A study by Clifford W. Colwell, Jr, Mark I. Froimson, Michael A. Mont, Merrill A. Ritter, Robert T. Trousdale, Knute C. Buehler, Andrew Spitzer, Thomas K. Donaldson and Douglas E. Padgett
Thromboembolic disease is a common complication of total hip arthroplasty. The purpose of this study was to compare a new mobile compression device with low-molecular-weight heparin with regard to their safety and effectiveness for the prevention of venous thromboembolic disease.

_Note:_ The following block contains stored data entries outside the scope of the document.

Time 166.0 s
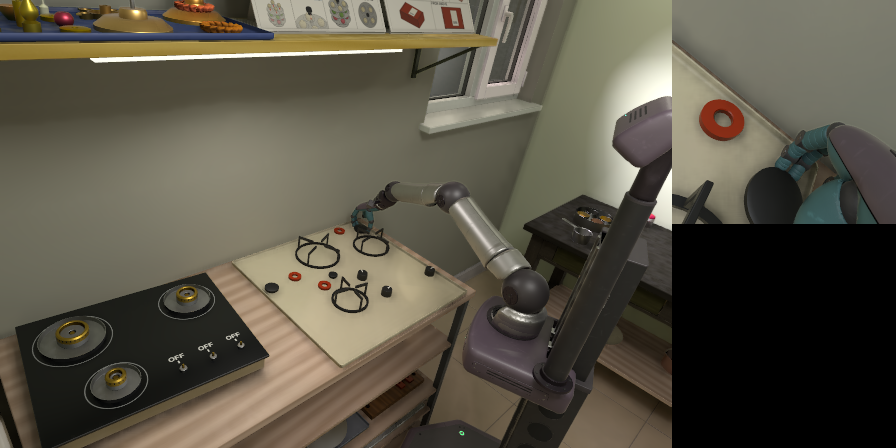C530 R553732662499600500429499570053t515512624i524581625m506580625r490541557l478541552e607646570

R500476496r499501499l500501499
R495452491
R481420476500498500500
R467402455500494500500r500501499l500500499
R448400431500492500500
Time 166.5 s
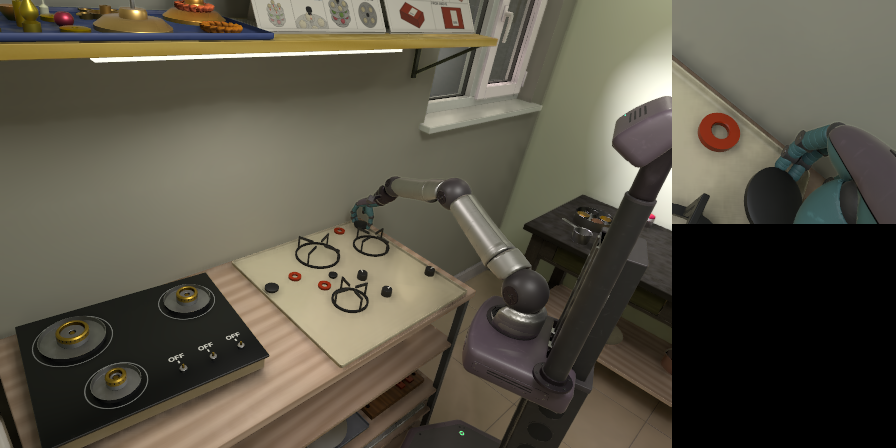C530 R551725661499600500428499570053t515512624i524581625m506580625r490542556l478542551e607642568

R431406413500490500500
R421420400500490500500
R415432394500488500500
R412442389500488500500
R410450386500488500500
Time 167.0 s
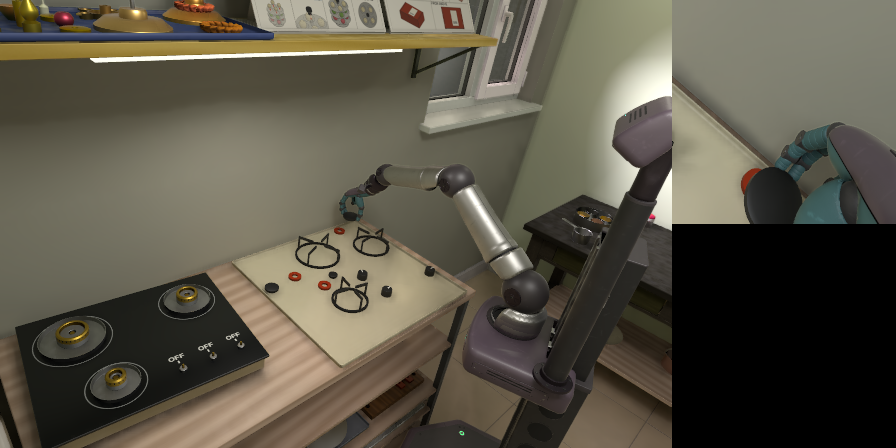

Four hundred and ten patients (414 hips) were randomized; 392 of these patients (395 of the hips) were evaluable with regard to the safety of the intervention and 386 patients (389 hips) were evaluable with regard to its efficacy. Demographics were similar clinically between the groups. The rate of major bleeding events was 0% in the compression group and 6% in the low-molecular-weight heparin group. The rates of distal and proximal deep venous thrombosis were 3% and 2%, respectively, in the compression group compared with 3% and 1% in the heparin group. The rates of pulmonary embolism were 1% in the compression group and 1% in the heparin group, and there were no fatal pulmonary emboli. Within the twelve-week follow-up period, two events (one deep venous thrombosis and one pulmonary embolus) occurred in one patient in the compression group following negative findings on duplex ultrasonography on the twelfth postoperative day. There was no difference between the groups with regard to the prevalence of venous thromboembolism.
This study was published in The Journal of Bone and Joint Surgery.